Our recommendations from this work are listed below with a Contact for more information. Status will change from "In process" to "Implemented" or "Not implemented" based on our follow up work.

Director:
Team:
Phone:
Leslie G. Aronovitz
Government Accountability Office: Health Care
(312) 220-7767


Recommendations for Executive Action


Recommendation: The Administrator of CMS should require the PSCs to develop thresholds for unexplained increases in billing--and use them to develop automated prepayment controls as one component of their manual medical review strategies.

Agency Affected: Department of Health and Human Services: Centers for Medicare and Medicaid Services

Status: In process

Comments: In its comments on the report, the Centers for Medicare & Medicaid Services (CMS) agreed with this recommendation and indicated that it would build upon existing Program Safeguard Contractors' (PSC) processes for identifying billing increases and would work to improve contractors' automated prepayment controls. In particular, it will incorporate these approaches into its development of Medically Unlikely Edits (MUE) and the PSCs' current processes for identifying spike billings. CMS officials also indicated that they would consider ways to improve the contractors' automated pre-payment controls to further enhance and prioritize the contractors' medical review efforts

Recommendation: The Administrator of CMS should require the Durable Medical Equipment Medicare Administrative Contractors, Durable Medical Equipment Regional Carrier, and PSCs to exchange information on their automated prepayment controls, and have each of these contractors consider whether the automated prepayment controls developed by the others could reduce their incidence of improper payments.
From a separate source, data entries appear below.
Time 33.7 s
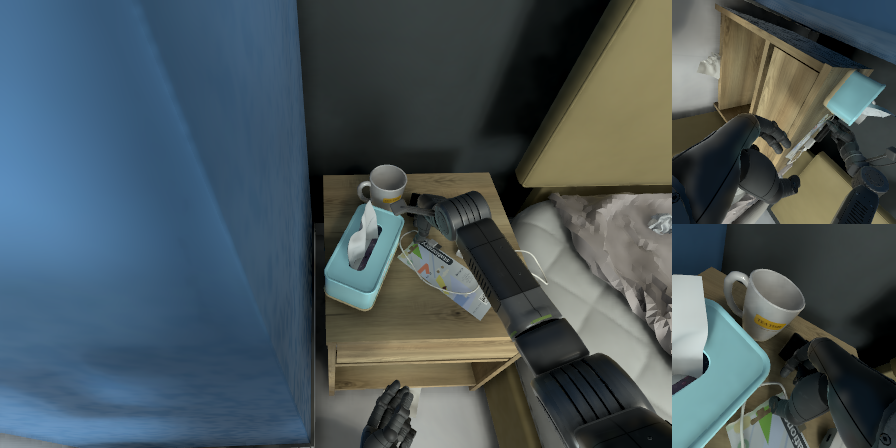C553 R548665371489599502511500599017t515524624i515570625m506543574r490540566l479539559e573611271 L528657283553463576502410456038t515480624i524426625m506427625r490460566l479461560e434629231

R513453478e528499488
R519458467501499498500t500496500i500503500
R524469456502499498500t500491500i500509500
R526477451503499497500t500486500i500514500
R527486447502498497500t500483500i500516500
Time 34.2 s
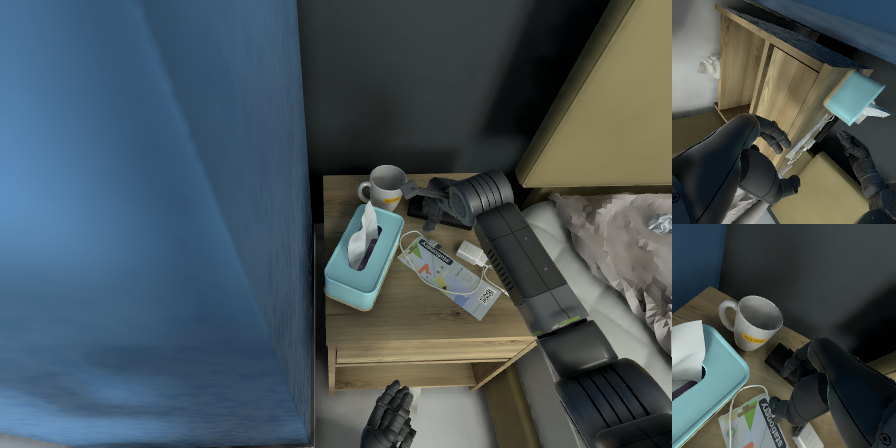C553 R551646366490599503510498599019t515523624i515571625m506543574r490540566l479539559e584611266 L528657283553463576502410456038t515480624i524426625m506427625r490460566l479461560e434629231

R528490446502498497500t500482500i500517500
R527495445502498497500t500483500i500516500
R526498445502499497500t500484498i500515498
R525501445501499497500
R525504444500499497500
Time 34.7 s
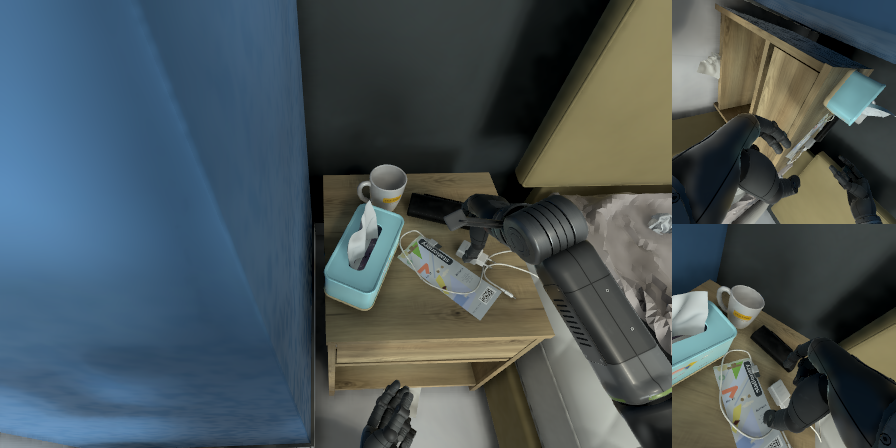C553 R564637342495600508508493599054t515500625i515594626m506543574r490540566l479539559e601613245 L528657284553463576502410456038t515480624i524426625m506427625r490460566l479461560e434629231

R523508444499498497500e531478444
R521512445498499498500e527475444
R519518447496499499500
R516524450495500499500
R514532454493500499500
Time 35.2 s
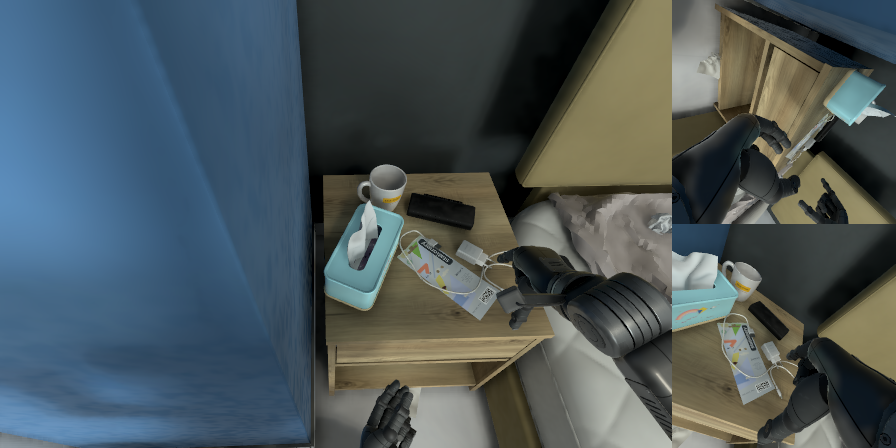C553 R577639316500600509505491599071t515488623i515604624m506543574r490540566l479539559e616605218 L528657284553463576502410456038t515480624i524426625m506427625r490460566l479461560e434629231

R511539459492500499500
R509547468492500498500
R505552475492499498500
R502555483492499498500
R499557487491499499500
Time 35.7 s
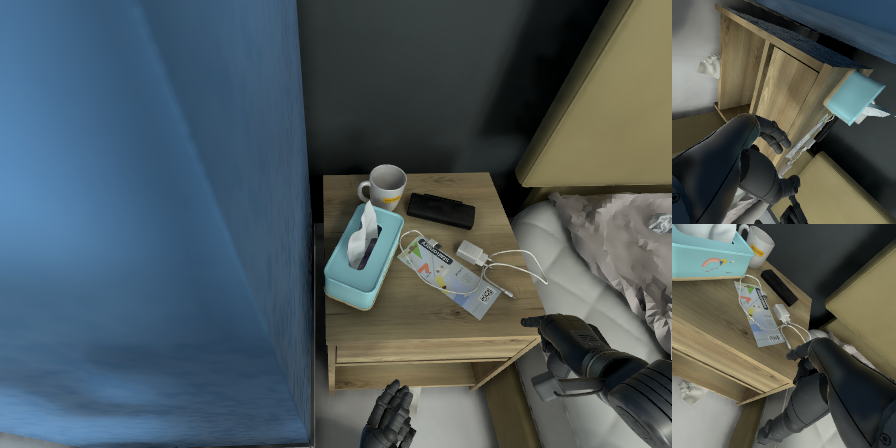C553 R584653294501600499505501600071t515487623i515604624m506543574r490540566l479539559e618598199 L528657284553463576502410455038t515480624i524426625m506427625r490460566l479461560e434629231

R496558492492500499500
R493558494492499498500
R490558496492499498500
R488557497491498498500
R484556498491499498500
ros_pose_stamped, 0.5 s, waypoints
Agency Affected: Department of Health and Human Services: Centers for Medicare and Medicaid Services

Status: In process

Comments: The Centers for Medicare & Medicaid Services (CMS) agreed with this recommendation in its comments on the report and responded that the contractors' Joint Operating Agreements (JOA)provide a means through which information could be shared. CMS currently requires these contractors to have Joint Operating Agreements attached to each of their contracts to outline specifically the contact people and coordination points for sharing information across contractors. CMS officials indicated that they believe that contractors currently coordinate their edit processes but would review the contractors' JOAs to ensure that this requirement is clear and that it is being adequately followed.